Your update clarifies which exact task you're targeting, and it corresponds exactly to my first interpretation above: given that your goal is to predict which instances satisfy this T2DM criterion and that the features contain direct indications about it:

• I think you're right to keep these features, if a very useful information is available it would be absurd not to exploit it (assuming it's also available in the same form in any future dataset you plan to use, of course)
• The very high performance you obtain makes perfect sense for this task, it's not a bug. It simply happens that the task is easy, so the system is able to predict the label very well.

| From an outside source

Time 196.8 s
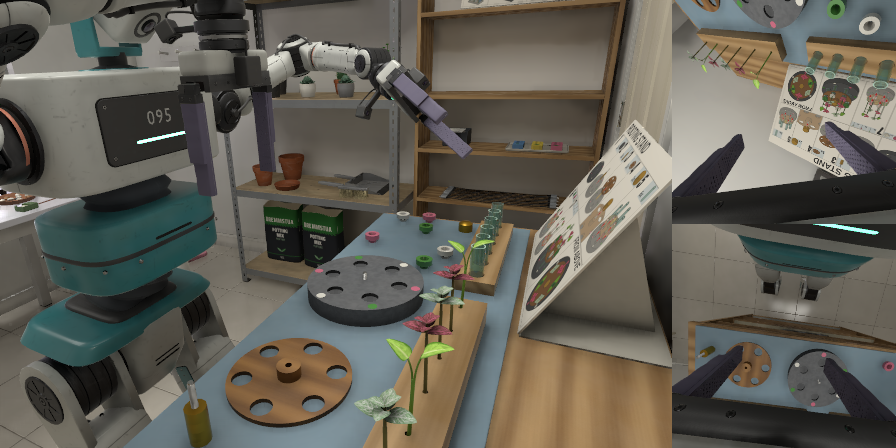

However this also means that you could do even better without any ML: currently the ML method gives you around 99% F-score because it doesn't perfectly represent the criterion used for the gold. But since the gold standard label is based entirely on the features, the most direct way to "predict" the label is to apply the criterion. There's no point using a complex ML method to predict an information that you can obtain from the same data more accurately with a deterministic method.

Answer 2

Might be a case of Data leakage.
For 1370 features, 2475 is a very small dataset for such an extreme result.

Please try -
Inspecting the misclassified records.
Try removing the T2DM feature and note the dip
Repeat the last step for all the features. You must observe a negligible dip for other features and a very large dip for any feature which is causing the leakage.

Answer 3

It pretty much looks like overfitting. It would be also interesting to know which algorythm did you use. Some are really sensitive to low number of instances / big number of features, and yYou have almost so many features as instances.

Trying checking first correlation between features and reduce the number of features with PCA or another method, before fitting your model again.

Answer 4

It sounds like the system can just learn your algorithm for labeling. If that is intended then you can just use that and throw away all the ML. If you want to predict, for example, the diagnosis of icd9=250, then of course there is no point to include icd9 as feature. Alternatively, if there is a history, you can use the record just before the diagnosis of diabetes as training example. You said you didn't want to predict whether a patient will be diabetic in the future. But you do want to predict whether someone is diabetic right now even if not diagnosed, right?

Answer 5

The best approach is to use a model like Decision Tree to see what actually is happening. Maybe there are couple of features in there that correlate in a big way to the label and the rest of the 1000+ features dont matter at all. It is possible (as someone else too point out) that one of the feature hiding in there (an icd with a certain response code) has a direct bearing the output label.